Detection of very small tree plantations and tree-level characterization using open-access remote-sensing databases
UNIVERSAL IDENTIFIER: http://hdl.handle.net/11093/1728
EDITED VERSION: https://www.mdpi.com/2072-4292/12/14/2276
UNESCO SUBJECT: 2505.04 Utilización del Terreno ; 5401.03 Utilización de la Tierra ; 3106 Ciencia Forestal
DOCUMENT TYPE: article
Highly fragmented land property hinders the planning and management of single species tree plantations. In such situations, acquiring information about the available resources is challenging. This study aims to propose a method to locate and characterize tree plantations in these cases. Galicia (Northwest of Spain) is an area where property is extremely divided into small parcels. European chestnut (Castanea sativa) plantations are an important source of income there; however, it is often difficult to obtain information about them due to their small size and scattered distribution. Therefore, we selected a Galician region with a high presence of chestnut plantations as a case study area in order to locate and characterize small plantations using open-access data. First, we detected the location of chestnut plantations applying a supervised classification for a combination of: Sentinel-2 images and the open-access low-density Light Detection and Ranging (LiDAR) point clouds, obtained from the untapped open-access LiDAR Spanish national database. Three classification algorithms were used: Random Forest (RF), Support Vector Machine (SVM), and XGBoost. We later characterized the plots at the tree-level using the LiDAR point-cloud. We detected individual trees and obtained their height applying a local maxima algorithm to a point-cloud-derived Canopy Height Model (CHM). We also calculated the crown surface of each tree by applying a method based on two-dimensional (2D) tree shape reconstruction and canopy segmentation to a projection of the LiDAR point cloud.

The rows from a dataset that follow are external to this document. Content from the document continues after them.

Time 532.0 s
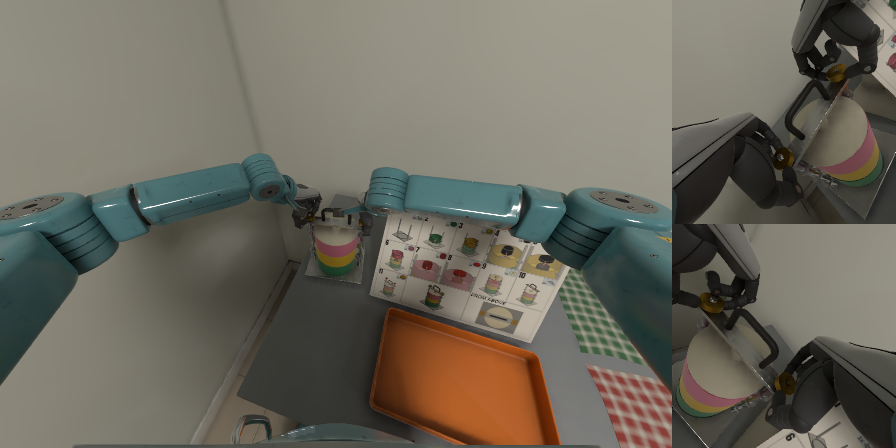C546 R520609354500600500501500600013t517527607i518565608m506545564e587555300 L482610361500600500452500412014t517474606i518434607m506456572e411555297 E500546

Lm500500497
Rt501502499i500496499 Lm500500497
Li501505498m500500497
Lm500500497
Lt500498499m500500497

Chestnut plantations were detected with an overall accuracy of 81.5%. Individual trees were identified with a detection rate of 96%. The coefficient of determination R2 value for tree height estimation was 0.83, while for the crown surface calculation it was 0.74. The accuracy achieved with these open-access databases makes the proposed procedure suitable for acquiring knowledge about the location and state of chestnut plantations as well as for monitoring their evolution.